Le groupe avec moi vient écrire, avec les photographies et les bonbons mots piochés à volonté. Mais écrire n’est pas si simple. Et imaginer demande toujours un peu d’espace mental et de concentration. Pourtant, leurs impressions refont surface, des descriptions se construisent, des actions se déroulent.

Ces phrases, que j’ai mises au propre, prennent ensemble une forme simple et directe, comme leurs exclamations dans les salles qui résonnaient.

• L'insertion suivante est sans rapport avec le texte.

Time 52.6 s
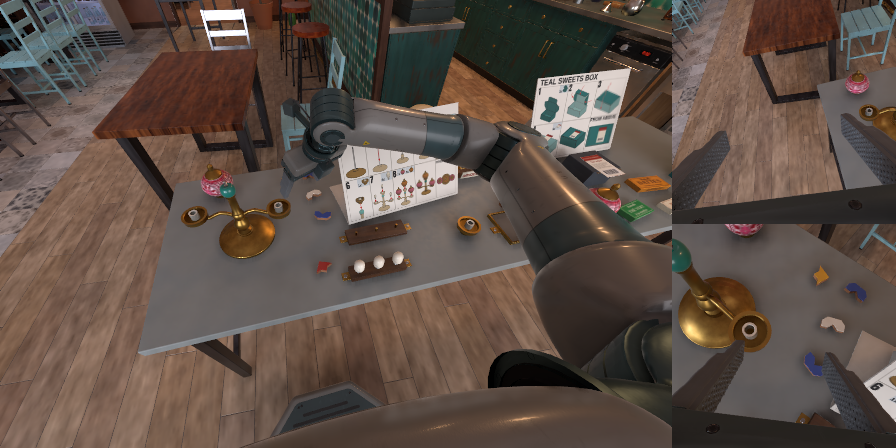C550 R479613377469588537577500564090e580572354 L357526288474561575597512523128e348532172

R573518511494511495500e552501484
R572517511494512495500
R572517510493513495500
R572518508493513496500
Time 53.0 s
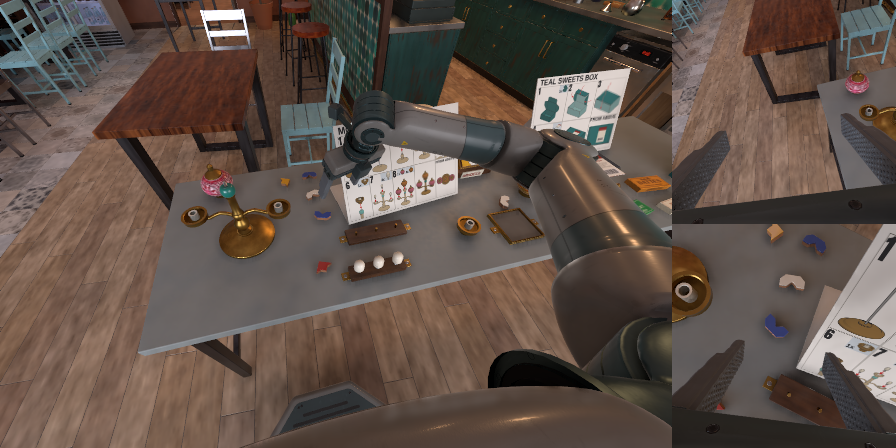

Et je me dis qu’elles s’approchent, probablement, par-delà le temps, des cris et des jeux des enfants espagnols, réfugiés et abrités si sommairement pendant la guerre dans l’abbaye abandonnée.

Dans la cour, j’ai vu un pommier.
Dans le dortoir, j’ai vu un papillon.

Donc ne joue pas avec ton nez, ton visage, tes mains, avec ton cœur.
Écoute plutôt nos voix :
Nous étions au jardin
On a couru et sauté
Il y avait du feu et on est rentré en bus.

L’après-midi, on a escaladé avec tout le monde, et voilà.
J’ai fabriqué un lance-pierre avec un caillou.

À Noirlac, on a vu une forêt.
Les fenêtres brillent et les faïences brillent aussi.
À Noirlac, il y avait une pièce au dedans.
Les pierres sont douces.
À Noirlac, on utilisait des rubans pour des pansements.
Dans le puits il y a des jets d’eau.
À Noirlac, j’ai joué et j’ai regardé une cheminée.
Ma sœur a un creux.
À Noirlac, tout le monde a souri.
Tiens ma sœur, un œuf.
À Noirlac, les coccinelles sont toutes rouges, il n’y a pas de chien.